ORLANDO, Fla. – There are no player locker rooms here at the LPGA season opener, an event designed to celebrate those who have lifted trophies over the past two years. Don’t be surprised to see players from the Hilton Grand Vacation Tournament of Champions changing shoes in the parking lot.
Lake Nona Golf and Country Club has a men’s locker room that would have been more than adequate for the 29 players on the course. LPGA players can use the restrooms and showers in the women’s facility, but there is no place for them to store anything while on the course. That area is also not private.
Matilda Castren can’t imagine something like this on the PGA Tour. Grant Waite, a former PGA Tour winner, was on the Lake Nona course Tuesday working with his student, Jodi Ewart Shadoff, and confirmed that he has never played at a PGA Tour event without access to a locker room. .
Castren was as shocked by the locker room situation as she was by the player data sheet that was released Jan. 14, which laid out the restrictions on when players had access to the practice facility in Nona. In the memo, players were informed that they “may not use the practice facilities more than one hour before their practice tee time. The use of the practice facilities is not available unless a practice round is being played.
Castren consulted with an LPGA rules official about the situation Monday and was told it was non-negotiable with the tournament, but the LPGA would not strictly monitor it.
“Guys would never agree to an hour of practice every day,” Castren said.
Danielle Kang reacts after winning the 2022 Hilton Grand Vacations Tournament of Champions at Lake Nona Golf & Country Club on January 23, 2022 in Orlando. (Photo: Julio Aguilar/Getty Images)
An LPGA official said that what was written in the memo applied only to last Sunday, although there is a section in the memo directly below the disputed lines that reads, “Sunday, January 15” in bold and underlined, followed by four lines explaining the rules laid down specifically for Sunday.
Aaron Stewart, vice president of sports marketing for Hilton Grand Vacations, said players were never limited to one hour of practice and were free to practice even without scheduling a practice round.

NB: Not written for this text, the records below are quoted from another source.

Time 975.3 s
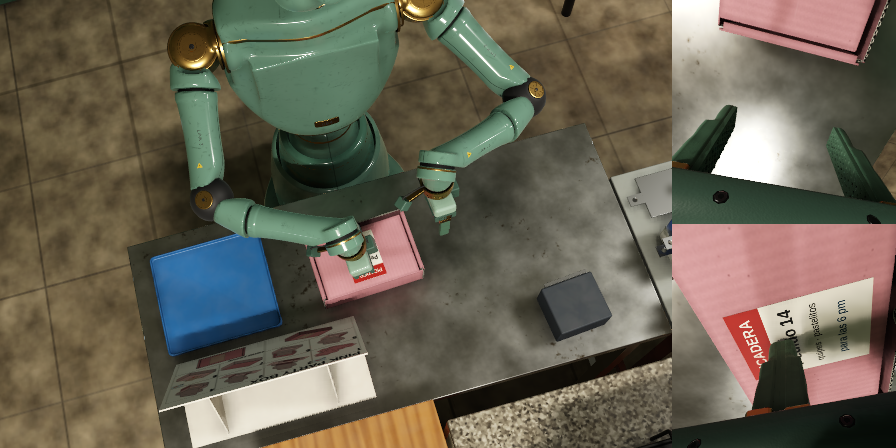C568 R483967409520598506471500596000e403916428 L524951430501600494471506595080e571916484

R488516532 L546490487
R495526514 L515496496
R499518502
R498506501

“Once they have their credentials,” he said, “it’s their course.”
Regarding the locker room, a tour official said that due to the hospitality setup, the men’s locker room had to remain open to the public to use the restrooms and that they could not create a private and secure locker room for LPGA players.
Stewart said they planned to order lockers for the week and use an area in the lower level of the clubhouse next to the players’ dining room for players on the field, but the tour itself changed course.

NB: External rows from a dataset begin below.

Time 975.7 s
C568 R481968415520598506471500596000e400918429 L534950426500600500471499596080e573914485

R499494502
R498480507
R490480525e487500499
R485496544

“I don’t know why they canceled the lockers,” he said.
An LPGA statement on the situation noted that the space offered to add temporary lockers did not include a restroom area, and that due to the prioritization of that space for use by other players, the tournament team chose not to pursue that option.
“We are always open to player feedback,” the statement continued, “and we work with our tournament partners to allocate finite space.”

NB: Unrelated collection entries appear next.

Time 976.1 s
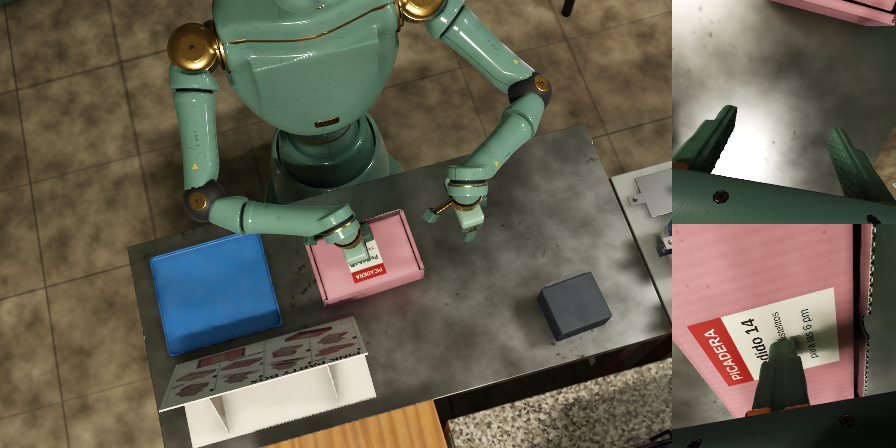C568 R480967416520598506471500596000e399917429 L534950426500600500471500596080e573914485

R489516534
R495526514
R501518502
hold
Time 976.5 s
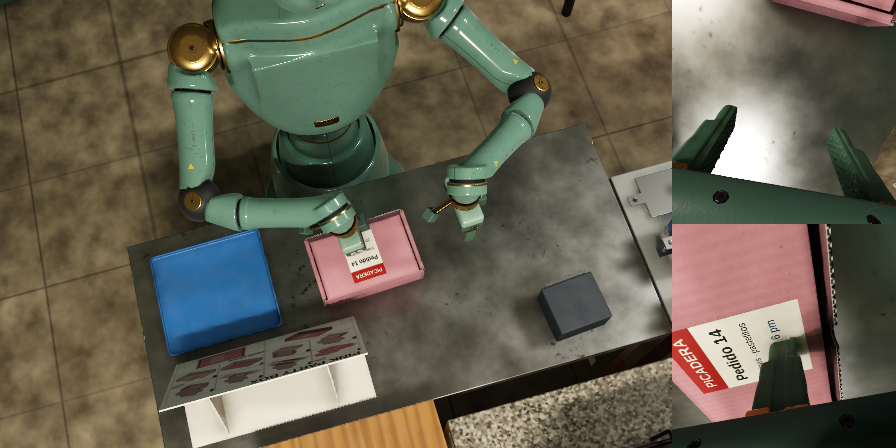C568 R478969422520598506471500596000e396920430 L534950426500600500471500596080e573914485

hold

Ryann O’Toole is carpooling with a player this week, which makes working out of the trunk less than ideal.
“I am not angry with the club; I’m not mad at the sponsor,” O’Toole said. “I’m upset with the LPGA for being an overlooked factor.”
A veteran LPGA player said that, in general, she often saw how a club felt about hosting an event based on the locker room situation. If LPGA players were allowed to use the men’s locker room, usually the biggest and nicest facility in a club, she felt particularly welcome. Many times, the club member would leave a note inside the locker wishing him luck.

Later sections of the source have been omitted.